Even though the industry employed far fewer workers, nonetheless the country benefited immensely, first by the vastly greater amount of tin mined with the highly efficient dredges, and second, in getting rid of the social pestilence at these overcrowded mines. This is important as most leaders today are obsessed with “jobs, jobs, and jobs.” In this case, losing thousands of unskilled mining jobs was good from all aspects.

Had the colonial government been consumed with such mushy liberal concerns as being “kind” to those displaced workers, and introduced rules preventing their retrenchment, the industry would forever remain hampered and inefficient. Worse, those unskilled Chinese coolies would be perpetually trapped. Because they were forced to leave the mines, they had to venture into other activities. A generation later, their descendents had the Malaysian retail market unto themselves.

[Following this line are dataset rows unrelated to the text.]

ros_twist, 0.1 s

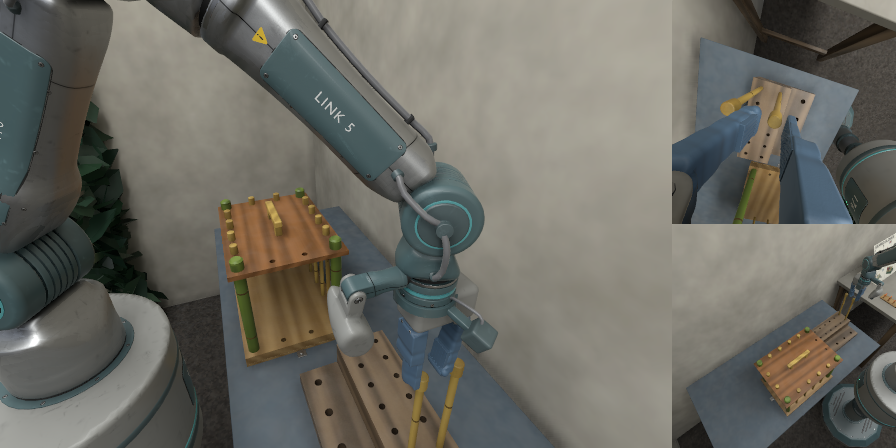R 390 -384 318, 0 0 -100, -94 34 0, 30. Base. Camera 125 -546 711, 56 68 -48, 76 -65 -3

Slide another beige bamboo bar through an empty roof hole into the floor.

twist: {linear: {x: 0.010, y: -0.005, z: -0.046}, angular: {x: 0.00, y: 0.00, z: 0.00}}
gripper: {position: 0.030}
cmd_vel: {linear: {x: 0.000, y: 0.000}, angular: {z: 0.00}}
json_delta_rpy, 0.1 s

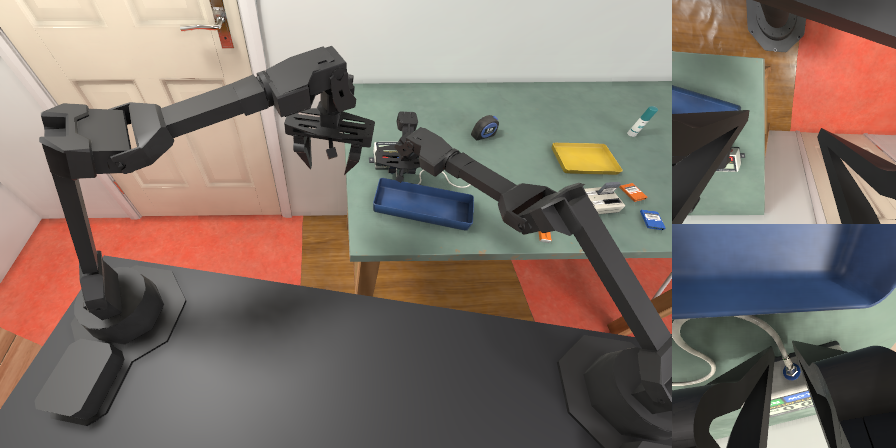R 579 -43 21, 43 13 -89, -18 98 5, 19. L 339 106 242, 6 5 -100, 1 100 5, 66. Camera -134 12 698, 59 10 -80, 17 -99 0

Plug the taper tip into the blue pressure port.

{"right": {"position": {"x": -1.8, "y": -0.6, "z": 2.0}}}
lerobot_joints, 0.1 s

The third consequence was the saving of the environment. Hydraulic mining was highly destructive, with entire hillsides washed away and the muddy effluent silting and polluting streams and rivers, with the residue creating dangerous quicksand and other unstable areas.

The focus must be on the all-important issue of increasing productivity; everything else follows from that, including the beneficial effects on society and the environment. There will be inevitable short-term dislocations as unemployment. The solution is not to block such productivity-enhancing innovations but to deal with the dislocations separately.

Imagine the consequences had those dredges been introduced a few decades earlier. For one, it would have obviated the need for bringing in hundreds of thousands of coolies from China, and the subsequent social and economic history of Malaysia would be far different. For another, the country would have been spared the devastating environmental degradations from hydraulic mining.

The microenvironment in which our mines, companies and other enterprises operate must be conducive to enhancing their productivity. We must not hamper productivity-enhancing innovations in the name of some dubious “do good” goals. If having those dredges meant having to bring in massive amounts of foreign capital and investments, so be it. In the long run, that would be far better than having massive migrations of people and the consequent social upheavals.